Taxi driver shortage is a safety issue
Those hoops they make taxi drivers jump through are there for a reason.
They’re there to protect the safety of passengers.
And it’s safety that makes this labour shortage so concerning.
“She was walking home” is the slogan we’ll all remember from this year.
It’s on placards and hashtags and in the back of all of our minds in the wake of Sarah Everard’s murder.
It’s why women are campaigning for the night tube to be reinstated in London, where Sarah was abducted by her killer Wayne Couzens.
And it’s why no one wants anyone to be walking home anywhere when it’s cold and it’s dark and they’re alone and they’re vulnerable.
Monsters are mythical but violence against women and girls is very real.
A tirade from me in @thecourieruk on why bystanders either need to change their ways or share in the guilt of perpetrators #shewaswalkinghome https://t.co/EYcfMcSsIv
— Kezia Dugdale (@kezdugdale) October 6, 2021
That goes for men too.
For all our fears as women it’s men who are more likely to get a battering if they’re out on the streets when the pubs are emptying.
And if there aren’t enough taxis, that’s exactly what’s going to happen.
So a taxi driver shortage might not seem like something we need to worry about in our sober moments.
But like so many of those things we once took for granted, it turns out we miss them when they’re gone.
Who pays for high wage economy?
On the face of it, the “high wage” economy that Boris Johnson outlined at the Conservative Party conference this week, is something we should welcome.
If the pandemic showed us anything it’s that the workers we rely on most – the carers, the shop workers, the taxi drivers – are often the ones we’ve valued least.
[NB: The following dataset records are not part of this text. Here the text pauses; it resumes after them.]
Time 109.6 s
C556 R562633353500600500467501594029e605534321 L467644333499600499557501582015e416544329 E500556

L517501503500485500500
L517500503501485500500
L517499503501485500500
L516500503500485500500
The answer to our mounting labour crises isn’t bringing in immigrants to do these jobs for less money, he says.
It’s time for business to raise the pay and improve the conditions for workers here.
Transforming Britain into a high-wage economy by taking us through a phase of fuel shortages and supply chain disruptions is such a bold, brilliant strategy from the Tories I’m amazed they never mentioned it until about two weeks ago.
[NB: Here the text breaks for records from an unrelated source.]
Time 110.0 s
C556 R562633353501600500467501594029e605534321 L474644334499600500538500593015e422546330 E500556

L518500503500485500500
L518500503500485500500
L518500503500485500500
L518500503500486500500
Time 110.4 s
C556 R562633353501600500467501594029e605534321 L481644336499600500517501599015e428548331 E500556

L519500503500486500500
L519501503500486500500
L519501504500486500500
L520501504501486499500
— Jonathan Coe (@jonathancoe) October 5, 2021
It’s a brilliant idea. On paper.
A decent wage for an honest day’s work. Who’s going to argue with that?
But like lots of Boris’s bright ideas it’s probably going to come down to other people to figure out the details and pick up the tab.
There’s no quick governmental fix coming for the taxi driver crisis.
Petrol queues make for embarrassing front page pictures. Overstuffed taxi ranks? Not so much.
So we’re in for longer waits and fares are probably going to increase, along with all the other price rises up ahead.
Until then the best we can do is look out for one another.
Stay safe, be patient, be nice and tip your driver. You might need them to look out for you when you can’t look after yourself.